As described in detail above, in the propulsion device according to the present invention, the mounting portion of the engaging member is provided on the supporting wall side of the cylinder constituting the jack and on the side opposite to the supporting wall.
A jack having a short stroke cylinder can be used by selectively attaching an engaging member to the mounting portion and engaging and pushing the engaging member and the pressing ring. For this reason, the size of the starting shaft can be reduced.

Further, a mud pump is installed in the starting shaft, and the pipe on the suction side of the mud pump and the pipe on the discharge side of the mud pump installed on the ground are arranged in parallel to form a casing having three openings. Since the bypass valve is connected to each pipe and one opening of the casing is connected to each other to form a bypass circuit, the bypass pipe system can be made compact. In addition, since the operation space can be reduced, the starting shaft can be reduced and the internal space can be widely used.

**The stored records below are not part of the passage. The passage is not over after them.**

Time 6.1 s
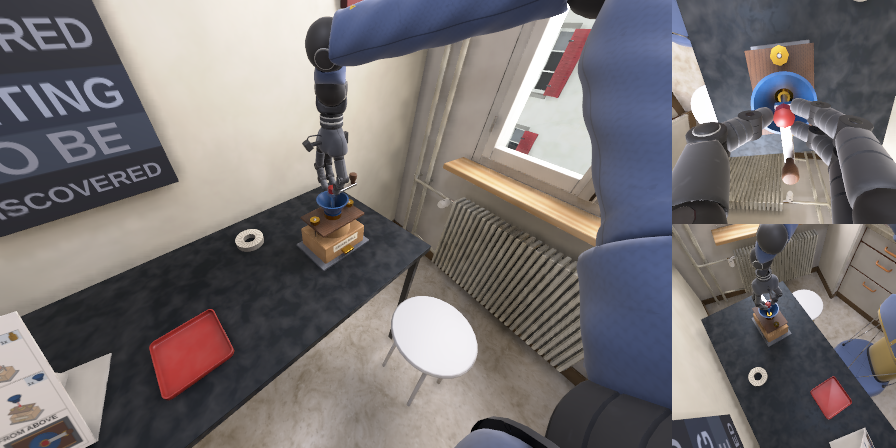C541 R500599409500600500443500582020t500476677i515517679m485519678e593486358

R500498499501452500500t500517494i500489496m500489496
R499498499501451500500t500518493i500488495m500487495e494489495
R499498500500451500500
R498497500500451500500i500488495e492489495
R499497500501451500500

[Brief description of the drawings]

FIG. 1 is a side view of a propulsion device.

FIG. 2 is a plan view of a starting shaft.

FIG. 3 is a plan view illustrating an arrangement of a sludge pump.

FIG. 4 is a plan view of the valve device.

FIG. 5 is a side view of the valve device.

FIG. 6 is a diagram illustrating a configuration of a conventional bypass circuit.

[Explanation of symbols]

 Reference Signs List A Frame B Push wheel C Jack D Piping system E Starting shaft F Drilling machine G Propulsion pipe 1 Support wall 2 Base 2b Rail 3 Hole 4 Rod 4 Cylinder 6 Engaging member 7 Mounting part 11 Cutter head 12 Shield body 13 Tail shield 14 Direction control jack 15 Machine cylinder 21 Mud water treatment device 22 Mud pipe 23 Mud pipe 24 Mud pump 25 Mud pump 26 Valve unit 27 Platform 28 Valve 28a to 28c Opening 28d Casing 28e Valve element 29 Bypass pipe 30 Bracket 31 Hydraulic Cylinder 32 Laser theodolite 33 Control panel

Claims (1)

[Claims] 1. A propulsion method in which muddy water is supplied between a front surface of an excavator and a ground, and a supplied excavator and a propulsion pipe following the excavator are propelled from a starting shaft while discharging the supplied muddy water. A mud water treatment device installed on the ground, a frame installed in a starting shaft and having a supporting wall and a rail, a push wheel movably mounted on the rail, and an end of a rod on the supporting wall. And a jack provided with an engaging member that selectively engages with the push ring at both ends of the cylinder and transmits a thrust, and that a gap between the excavator and the muddy water treatment device is provided. A mud pipe is connected through a mud pump installed on the ground, and a mud pump is installed in the starting shaft, and the excavator and the muddy water treatment device are connected by a mud pipe through the mud pump. In the starting shaft, the discharge pipe of the mud pipe and the suction pipe of the Piping was performed in parallel, a rotatable valve element was provided in a casing having three openings, and a valve configured to selectively connect the openings in accordance with the rotational position of the valve element was formed in the casing. A propulsion device wherein two openings are connected to respective pipes and one opening is connected to each other to constitute a bypass valve device.